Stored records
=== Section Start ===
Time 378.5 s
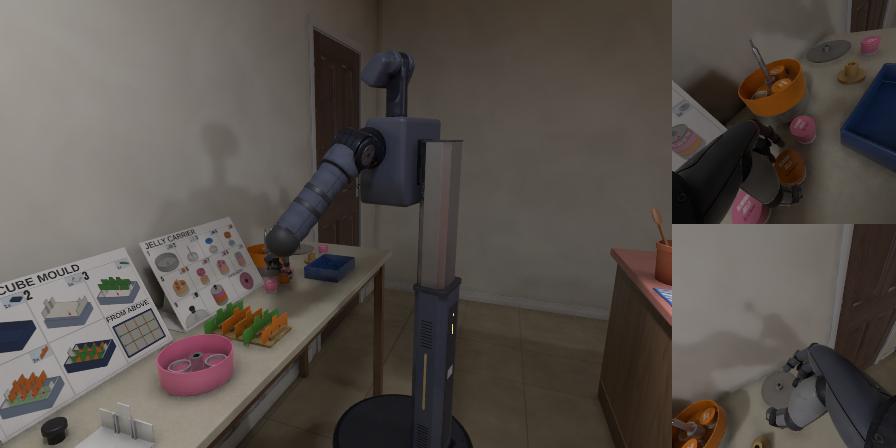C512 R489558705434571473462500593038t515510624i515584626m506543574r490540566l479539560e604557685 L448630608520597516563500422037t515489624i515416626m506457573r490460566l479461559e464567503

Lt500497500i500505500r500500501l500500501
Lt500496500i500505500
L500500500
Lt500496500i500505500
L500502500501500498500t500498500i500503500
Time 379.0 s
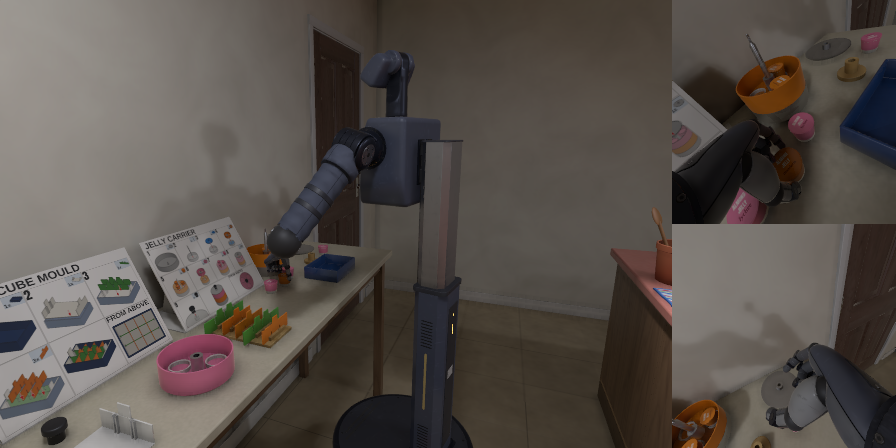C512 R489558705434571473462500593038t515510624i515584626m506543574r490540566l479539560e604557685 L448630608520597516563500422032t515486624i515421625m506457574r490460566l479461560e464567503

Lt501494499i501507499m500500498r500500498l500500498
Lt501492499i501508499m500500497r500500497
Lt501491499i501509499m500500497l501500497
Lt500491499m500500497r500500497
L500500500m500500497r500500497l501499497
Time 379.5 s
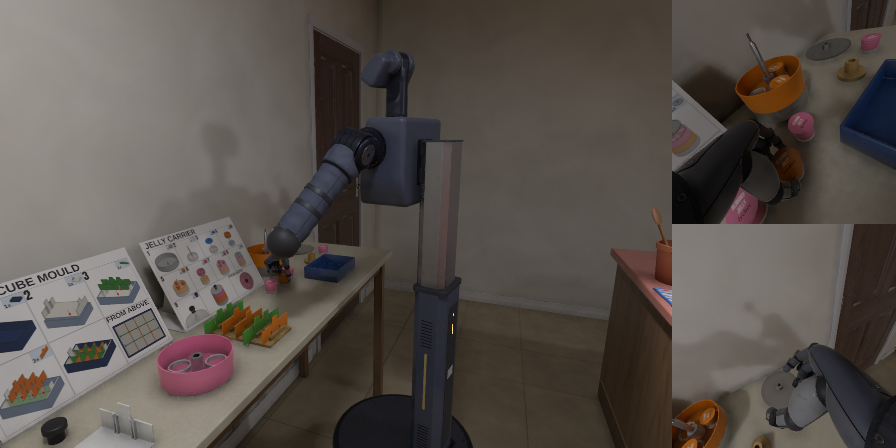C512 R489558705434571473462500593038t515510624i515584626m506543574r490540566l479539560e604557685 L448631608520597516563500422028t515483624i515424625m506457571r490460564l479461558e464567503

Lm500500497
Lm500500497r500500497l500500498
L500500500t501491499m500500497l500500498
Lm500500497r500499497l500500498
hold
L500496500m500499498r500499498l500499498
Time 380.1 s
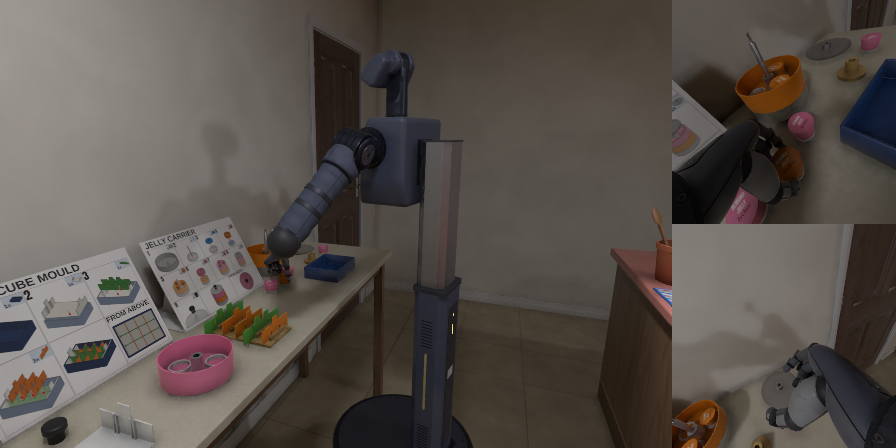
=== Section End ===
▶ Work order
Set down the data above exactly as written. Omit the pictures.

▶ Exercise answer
Time 378.5 s
C512 R489558705434571473462500593038t515510624i515584626m506543574r490540566l479539560e604557685 L448630608520597516563500422037t515489624i515416626m506457573r490460566l479461559e464567503

Lt500497500i500505500r500500501l500500501
Lt500496500i500505500
L500500500
Lt500496500i500505500
L500502500501500498500t500498500i500503500
Time 379.0 s
C512 R489558705434571473462500593038t515510624i515584626m506543574r490540566l479539560e604557685 L448630608520597516563500422032t515486624i515421625m506457574r490460566l479461560e464567503

Lt501494499i501507499m500500498r500500498l500500498
Lt501492499i501508499m500500497r500500497
Lt501491499i501509499m500500497l501500497
Lt500491499m500500497r500500497
L500500500m500500497r500500497l501499497
Time 379.5 s
C512 R489558705434571473462500593038t515510624i515584626m506543574r490540566l479539560e604557685 L448631608520597516563500422028t515483624i515424625m506457571r490460564l479461558e464567503

Lm500500497
Lm500500497r500500497l500500498
L500500500t501491499m500500497l500500498
Lm500500497r500499497l500500498
hold
L500496500m500499498r500499498l500499498
Time 380.1 s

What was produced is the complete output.